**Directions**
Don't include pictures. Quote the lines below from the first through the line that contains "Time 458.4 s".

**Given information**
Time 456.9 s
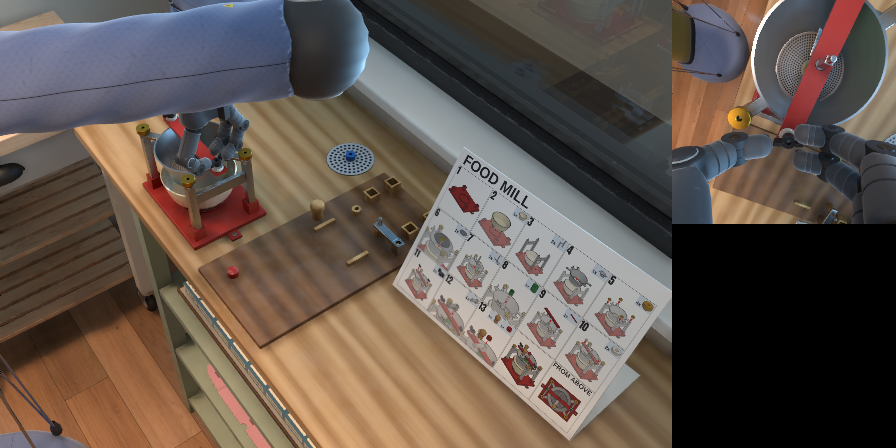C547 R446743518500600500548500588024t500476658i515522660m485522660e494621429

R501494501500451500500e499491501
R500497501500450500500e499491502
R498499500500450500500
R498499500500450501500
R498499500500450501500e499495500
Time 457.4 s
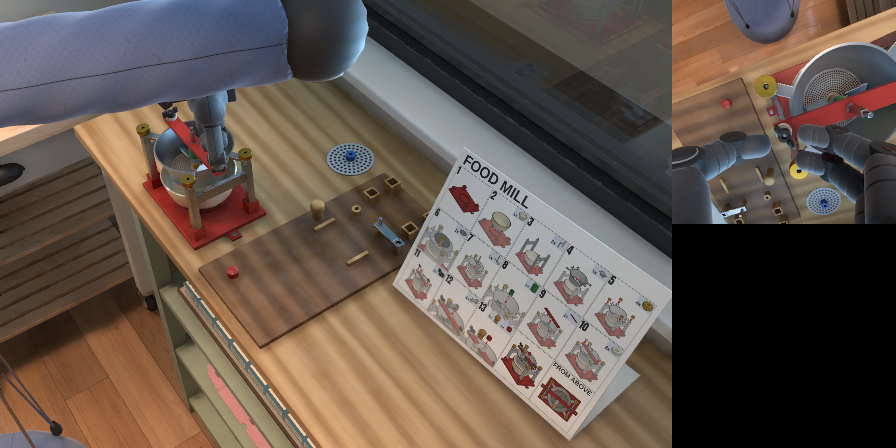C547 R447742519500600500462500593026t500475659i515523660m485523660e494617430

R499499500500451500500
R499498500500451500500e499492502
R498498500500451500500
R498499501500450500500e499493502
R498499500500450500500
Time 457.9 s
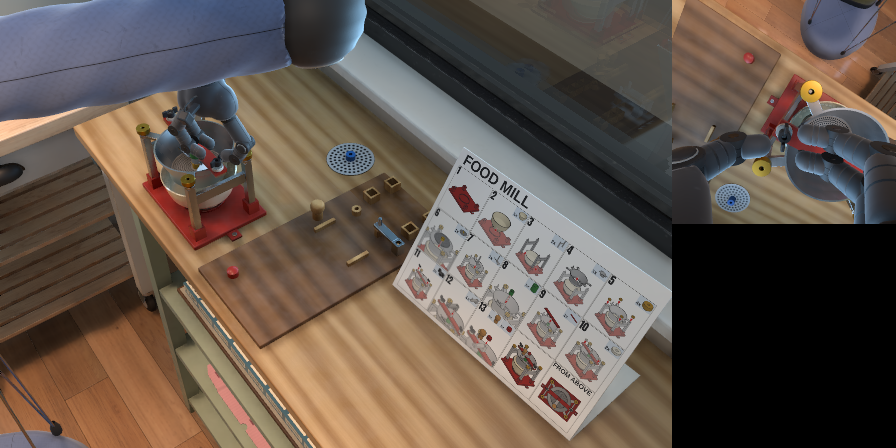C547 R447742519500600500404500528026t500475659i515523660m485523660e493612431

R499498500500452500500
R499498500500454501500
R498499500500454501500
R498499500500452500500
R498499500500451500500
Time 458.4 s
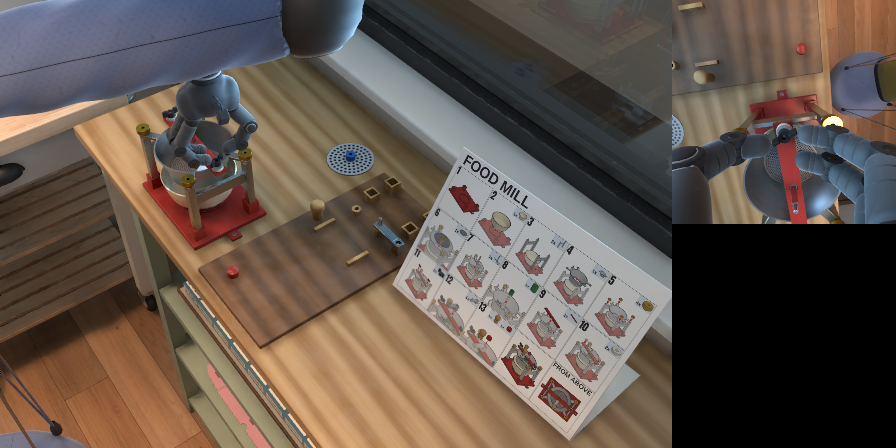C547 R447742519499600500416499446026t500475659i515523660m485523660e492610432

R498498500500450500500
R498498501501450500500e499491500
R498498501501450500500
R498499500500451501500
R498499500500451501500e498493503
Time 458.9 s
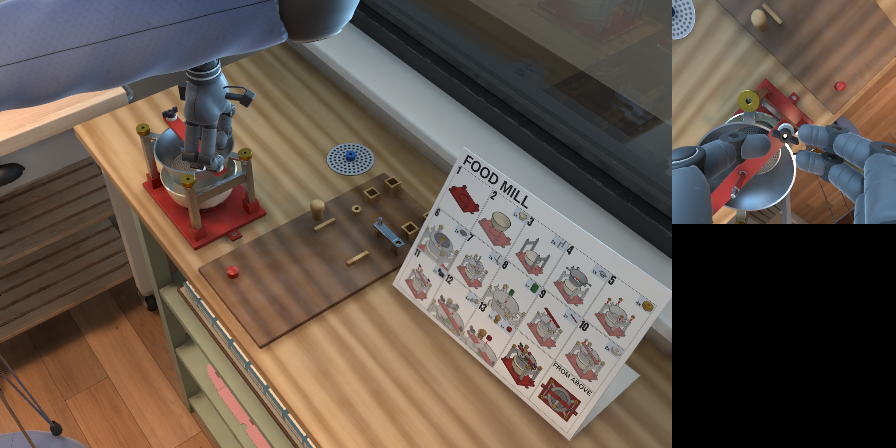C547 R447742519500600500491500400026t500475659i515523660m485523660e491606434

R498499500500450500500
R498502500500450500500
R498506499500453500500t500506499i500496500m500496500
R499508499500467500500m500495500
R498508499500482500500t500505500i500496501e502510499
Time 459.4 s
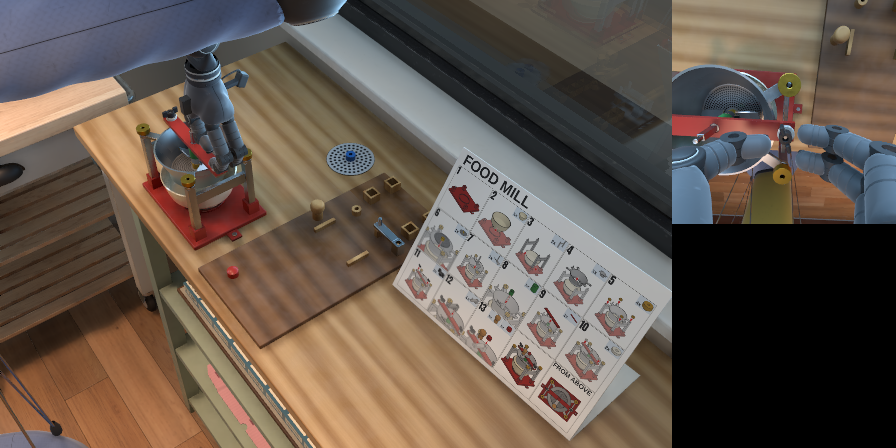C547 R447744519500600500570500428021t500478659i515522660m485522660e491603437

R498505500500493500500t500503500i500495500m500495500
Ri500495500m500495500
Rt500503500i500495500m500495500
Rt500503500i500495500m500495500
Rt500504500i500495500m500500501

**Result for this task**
Time 456.9 s
C547 R446743518500600500548500588024t500476658i515522660m485522660e494621429

R501494501500451500500e499491501
R500497501500450500500e499491502
R498499500500450500500
R498499500500450501500
R498499500500450501500e499495500
Time 457.4 s
C547 R447742519500600500462500593026t500475659i515523660m485523660e494617430

R499499500500451500500
R499498500500451500500e499492502
R498498500500451500500
R498499501500450500500e499493502
R498499500500450500500
Time 457.9 s
C547 R447742519500600500404500528026t500475659i515523660m485523660e493612431

R499498500500452500500
R499498500500454501500
R498499500500454501500
R498499500500452500500
R498499500500451500500
Time 458.4 s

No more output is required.